This feeling is interesting, and very new. During the Baby Boom, people married young (women at 22 or 23) and had kids young, not as a "capstone" to a developed life.
Do you have any insight into why you feel that way?
Not the OP you're replying to, but a parent nonetheless.
From basically the very moment you realize you're having a kid you essentially become the #2 person in your own life. Its more so for the mother, but even the father likely needs to do some maturing in preparation to being a good dad.
If you're hoping to be a good parent you need to start weighing every decision on a basis of where it leads to. There's simple things like affordability: deciding to make smarter financial decisions because you're going to be supporting another human for the next couple decades at least. There's more complex things like suddenly seeing your own health as a liability and needing to straighten yourself out if you want to set a good example. Things get way easier if your life has structure honestly. Having good habits about food prep, cleaning, chores makes things way easier and bad habits really make life more difficult than it needs to be.
You also need to adapt quickly. You realize that you don't define your schedule any longer. Whether you sleep at night is up to the kid. As they grow from baby to toddler you start to see how the fundamental things like routine have impacted your child and you can begin to make connections to how you did things 6 months ago impacts how things are going now. Self reflection is huge, knowing how your emotions, your reactions, your behavior is a template this person learns from humbles you.
I think that's the new value system that leads to having children being such a burden. There are sooo many expectations of parents that they spend all their time fulfilling those without questioning any of them.
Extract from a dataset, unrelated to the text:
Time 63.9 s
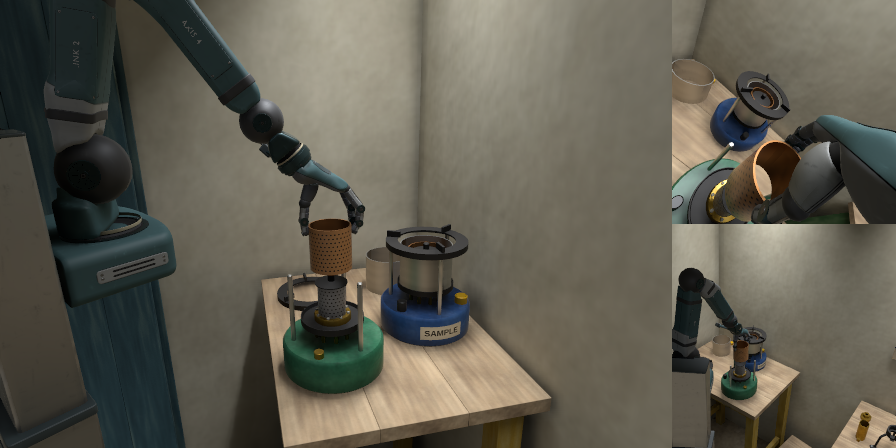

I always knew my dad was a good dad but only once I had a kid did I really understand how much he had quietly and willing given up because he loved me. More and more each day I understand him better and continue gaining an appreciation for all that he has done for me. All of this thanks to my daughter making me / giving me the chance to see life from the other side.
So that sounds like: in the past there were well defined templates for how to live your life, and people followed them; but now you have to make up your own, continuously figuring things out for yourself, and that is harder to do and needs more maturity.
Do you have any insight into why you feel that way?